About Harry Potter

I wouldn’t normally be in a bookstore at midnight, even for Harry Potter, but I was boarding a plane early Saturday morning and worried that I wouldn’t have the book on vacation. It was kind of fun at the store — lots of positive energy — but I was tired and I knew I’d have to get up early. In any event, I got the last book, only to discover it at the airport terminal next morning. C’est la vie!

I finished the book by Saturday evening. It’s both very good and somewhat mediocre. The last first: the writing is sometimes clunky and labored. You can feel Rowling’s fatigue as she ploughs her way through the last volume of her magnum opus. “Must get plot point out. Must move story forward.” Some chapters drag.

Having said that, though, I forgive her. As Meghan Cox Gurdon says in her excellent WSJ review, Rowling pulls it off, tying together every loose end in a most satisfactory way:

The answer (with a friendly, we’ll-talk-about-it-later nod to the critics who doubt the literary merits of the series) is that Ms. Rowling does indeed pull it off, and beautifully. Hints and clues and partly developed plot lines from the preceding books come together in “Deathly Hallows” so successfully that it is clear, as fans hoped, that Ms. Rowling always knew where Harry’s story would end. She has said that the idea of the Harry Potter epic simply fell into her head one day; “Harry Potter and the Deathly Hallows” confirms how amazingly complete her vision was.

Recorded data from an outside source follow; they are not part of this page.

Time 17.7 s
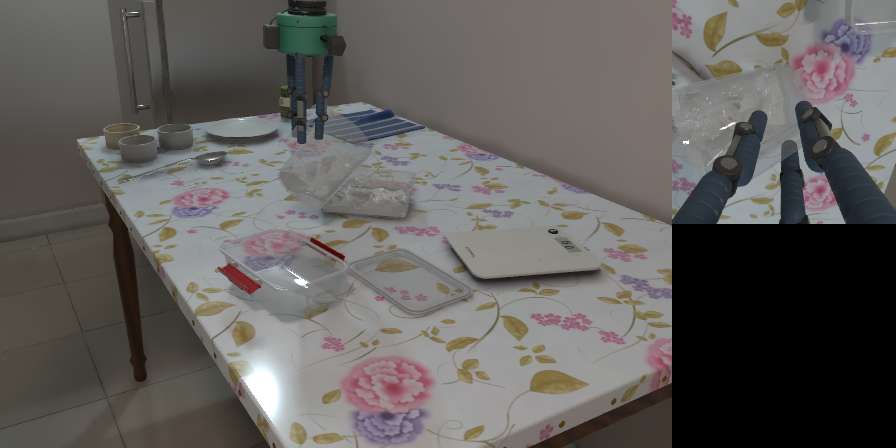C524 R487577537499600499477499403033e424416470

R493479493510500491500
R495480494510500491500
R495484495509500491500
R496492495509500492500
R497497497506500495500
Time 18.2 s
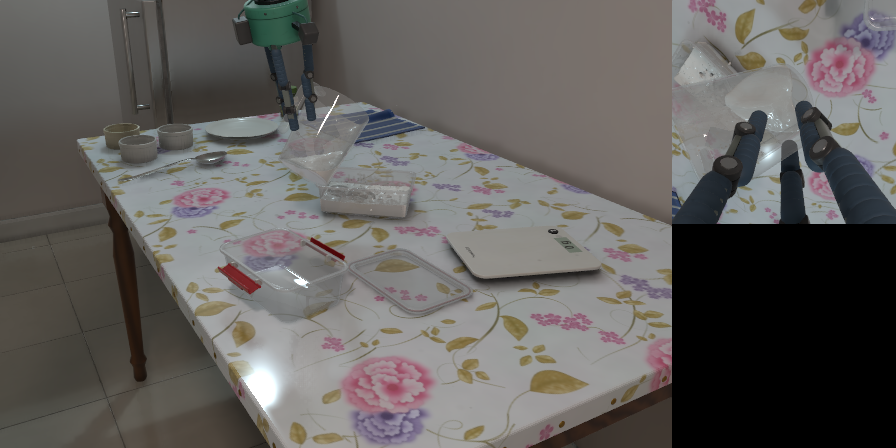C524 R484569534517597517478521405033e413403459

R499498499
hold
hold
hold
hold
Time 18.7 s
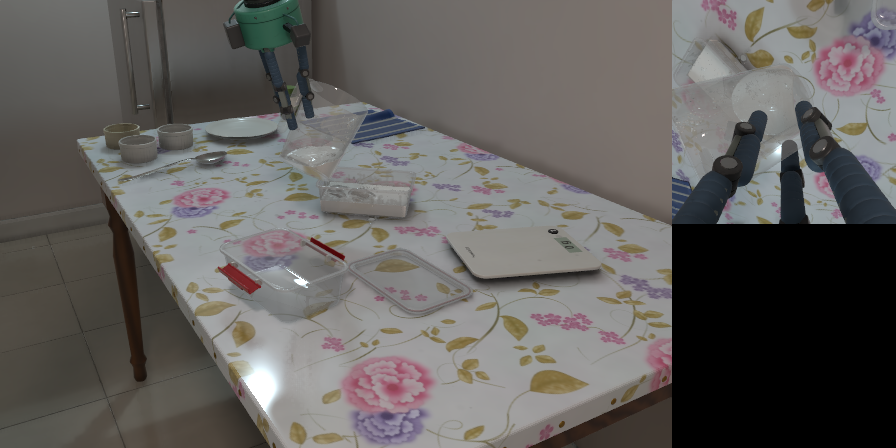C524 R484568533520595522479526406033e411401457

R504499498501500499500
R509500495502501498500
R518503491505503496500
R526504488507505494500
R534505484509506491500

Ms. Gurdon also points out that the Harry Potter books, in keeping with the Narnia and Ring books that clearly inspired them, are Christian in their message:

It has been widely observed that J.K. Rowling owes a creative debt to Christian fantasists J.R.R. Tolkien and C.S. Lewis (apart from their fondness for initials). It’s odd now to remember that, at the same time, some parents have objected to the magic depicted in the Harry Potter books as a glorification of satanic practices. For “Harry Potter and the Deathly Hallows” confirms something else apart from the well-thought-out-ness of Ms. Rowling’s moral universe: It is subtly but unmistakably Christian.

The principal Hogwarts holidays have always been Christmas and Easter, but it took five books before Ms. Rowling really began tipping her hand. In Book Six, “Harry Potter and the Half-Blood Prince,” she addressed concepts of free will, the power of love, and the sanctity of the soul. But in the final volume she gently lays it all out. The preciousness of each human life; bodily resurrection after death; mercy, forgiveness and redemption; sacrificial love overcoming the powers of evil–strip away the elves, goblins, broomsticks and magic wands and these are the concepts that underpin the marvelously intricate world of Harry Potter.

There are clues throughout. At one point, Harry is led to a weapon that will enable him to destroy the Horcruxes when he finds them: “The ice reflected his distorted shadow and the beam of wandlight, but deep below the thick, misty gray carapace, something else glinted. A great silver cross . . .”

Two unattributed New Testament quotations recur in the story after Harry sees each on a tombstone in the village where he was born and his mother and father died. He discovers on the Dumbledore family tomb “Where your treasure is, there will your heart be also,” from Matthew. And on the grave of his own parents, he finds this, from I Corinthians: “The last enemy that shall be destroyed is death.” On seeing it, Harry feels momentary horror: Does it imply a link between his parents and Voldemort’s followers? Hermione gently sets him straight: “It doesn’t mean defeating death in the way the Death Eaters mean it, Harry. It means . . . you know . . . living beyond death. Living after death.”

There’s even more Christian  imagery, but I suggest you read the book yourself to  find out  what it is.  I’ll go back to my old point that these conservative Judeo-Christian themes still resonate in our Western culture and trump so much of the pap that’s out there.